O Banco Central (BC) informou nesta quarta-feira (15), que seu Índice de Atividade (IBC-Br), considerado como a prévia do Produto Interno Bruto (PIB) subiu 0,60% em julho ante junho, na série já livre de influências sazonais.

O dado do IBC-Br ficou acima da expectativa da pesquisa da Reuters que apontava para uma ata de 0,4%. Na comparação com o mesmo período em 2020, a prévia do PIB apresentou crescimento de 5,53% e, no acumulado em 12 meses, teve ganho de 3,26%.
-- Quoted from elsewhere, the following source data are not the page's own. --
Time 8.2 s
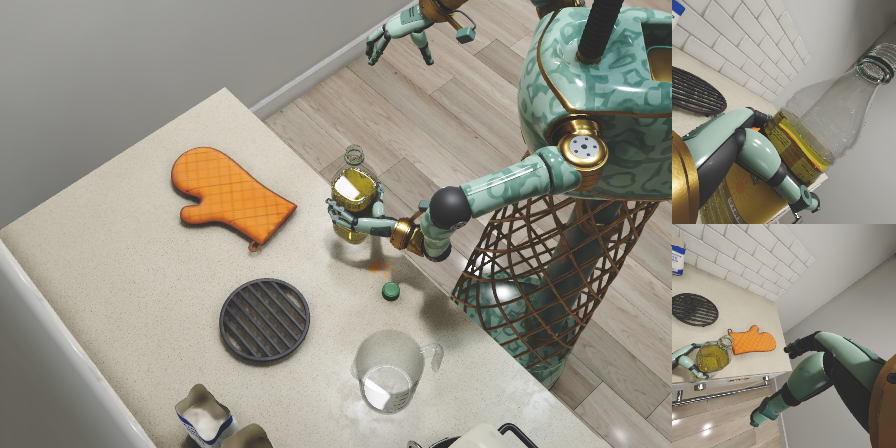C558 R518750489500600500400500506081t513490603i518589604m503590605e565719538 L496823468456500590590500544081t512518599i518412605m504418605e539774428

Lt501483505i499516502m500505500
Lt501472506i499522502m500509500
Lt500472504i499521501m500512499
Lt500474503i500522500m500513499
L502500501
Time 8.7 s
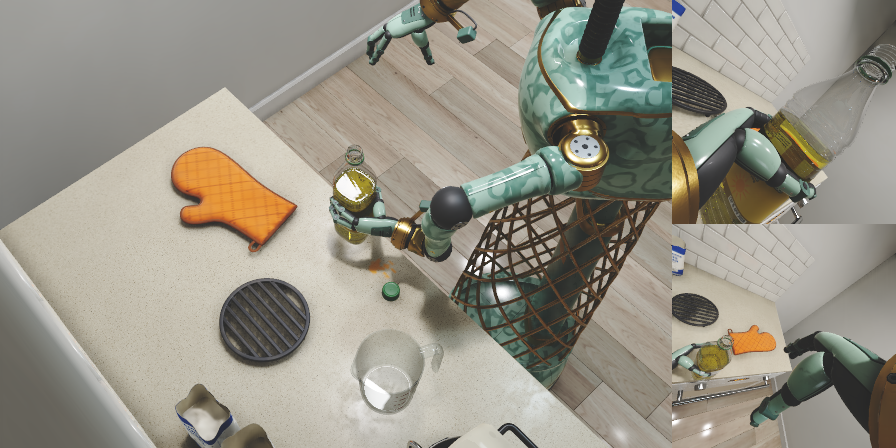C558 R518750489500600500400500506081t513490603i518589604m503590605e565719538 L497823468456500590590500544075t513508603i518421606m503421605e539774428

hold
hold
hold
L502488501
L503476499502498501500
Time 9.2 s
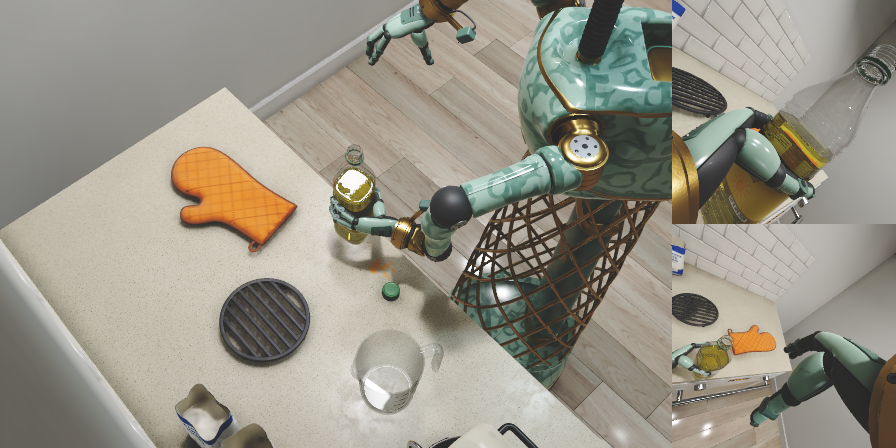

De junho para julho, o índice de atividade calculado pelo BC passou de 139,68 pontos para 140,52 pontos na série dessazonalizada. Este é o maior patamar desde fevereiro deste ano (140,98 pontos).
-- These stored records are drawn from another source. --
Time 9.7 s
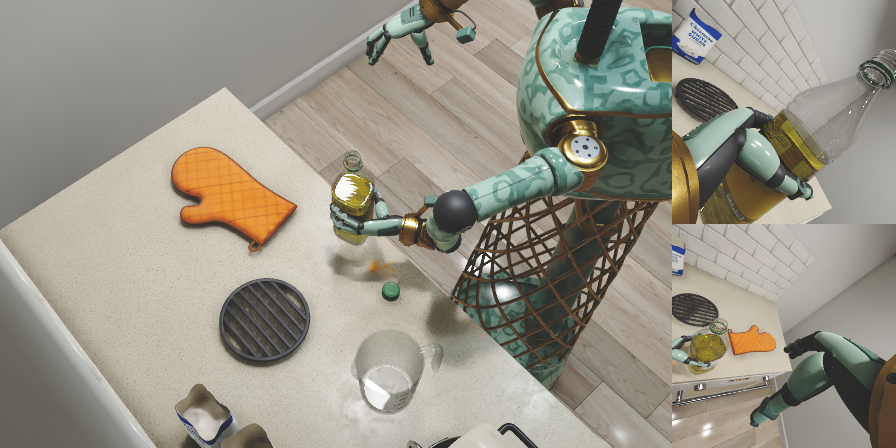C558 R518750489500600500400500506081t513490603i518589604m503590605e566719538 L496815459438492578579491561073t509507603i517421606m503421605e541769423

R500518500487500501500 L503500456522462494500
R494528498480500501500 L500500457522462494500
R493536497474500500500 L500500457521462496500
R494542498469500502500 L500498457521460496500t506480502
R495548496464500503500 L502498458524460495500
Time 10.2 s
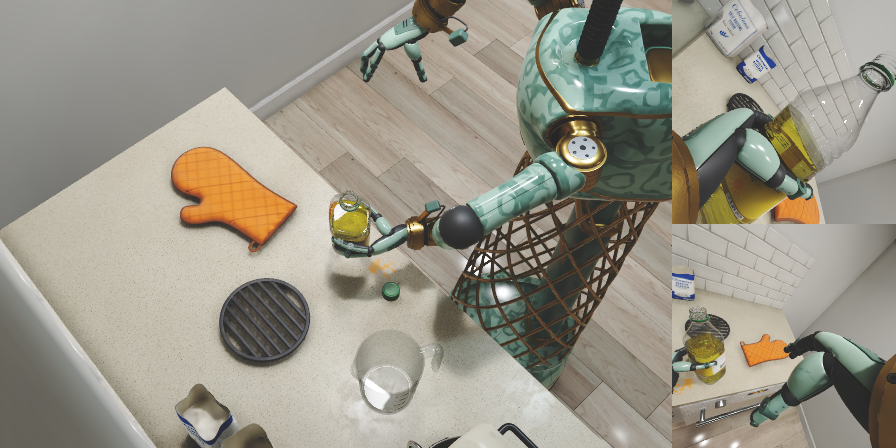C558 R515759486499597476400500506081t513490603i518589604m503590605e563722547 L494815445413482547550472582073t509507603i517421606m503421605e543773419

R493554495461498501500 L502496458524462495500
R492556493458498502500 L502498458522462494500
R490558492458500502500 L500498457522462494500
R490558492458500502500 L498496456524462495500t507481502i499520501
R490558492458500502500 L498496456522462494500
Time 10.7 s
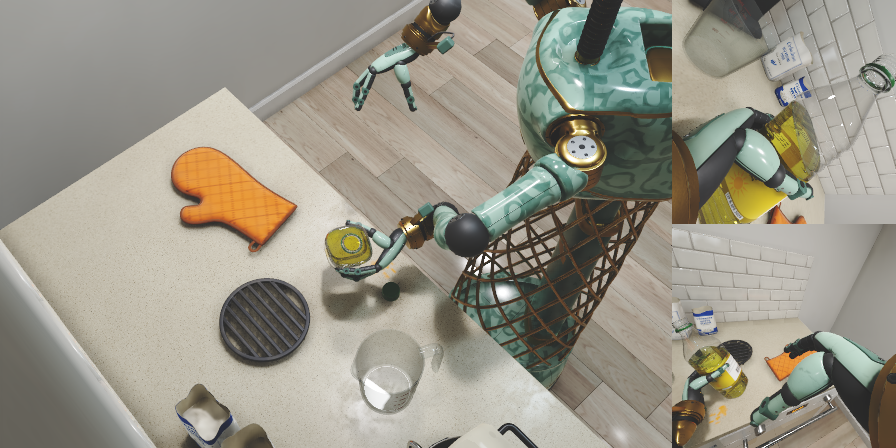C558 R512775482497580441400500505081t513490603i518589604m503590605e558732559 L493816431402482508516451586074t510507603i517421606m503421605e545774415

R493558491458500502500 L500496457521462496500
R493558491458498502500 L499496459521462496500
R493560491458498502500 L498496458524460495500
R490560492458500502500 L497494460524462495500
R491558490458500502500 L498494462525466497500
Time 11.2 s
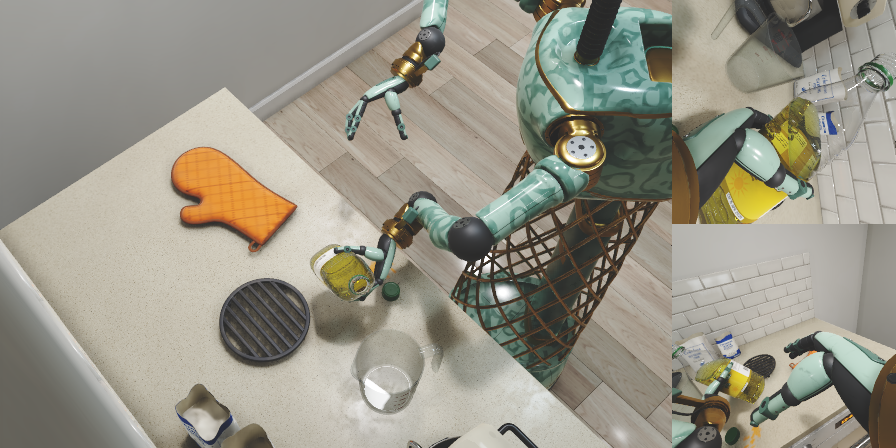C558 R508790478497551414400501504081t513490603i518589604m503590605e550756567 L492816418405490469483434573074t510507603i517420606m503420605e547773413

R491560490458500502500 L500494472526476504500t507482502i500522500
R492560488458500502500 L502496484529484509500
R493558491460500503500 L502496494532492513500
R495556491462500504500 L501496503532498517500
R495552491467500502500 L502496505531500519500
Os efeitos negativos da pandemia de covid-19 foram sentidos principalmente no primeiro semestre do ano passado. Após este período, o IBC-Br passou a reagir, até que a segunda onda provocasse, no início de 2021, novos fechamentos de empresas. Com isso, o indicador passou a oscilar. Em março, a atividade econômica recuou, mas em abril houve avanço. Maio registrou novo recuo e, em junho e julho, o indicador voltou a subir.

Conhecido como uma espécie de “prévia do BC para o PIB“, o IBC-Br serve mais precisamente como parâmetro para avaliar o ritmo da economia brasileira ao longo dos meses.

No Relatório de Mercado Focus divulgado pelo BC na última segunda-feira, dia 13, a projeção é de alta de 5,04% para o PIB em 2021. A previsão é menor do que a da semana passada, quando o crescimento previsto era de 5,15%. Há quatro semanas, era indicado um crescimento de 5,28% em 2021. O Focus reúne as estimativas dos economistas do mercado financeiro.

BC revisa IBC-Br de junho 

O Banco Central revisou nesta quarta-feira dados de seu IBC-Br na margem, na série com ajuste. O IBC-Br de junho foi de alta de 1,14% para 0,92%, enquanto o índice de maio passou de queda de 0,55% para crescimento de 0,60%.

No caso de abril, o índice foi de variação positiva de 0,90% para alta de 0,55%.

O IBC-Br de março passou de retração de 1,98% para declínio de 1,77% e o de fevereiro foi de expansão de 1,67% para 1,63%. Em relação a janeiro, o BC alterou o indicador de elevação de 0,66% para 0,51%.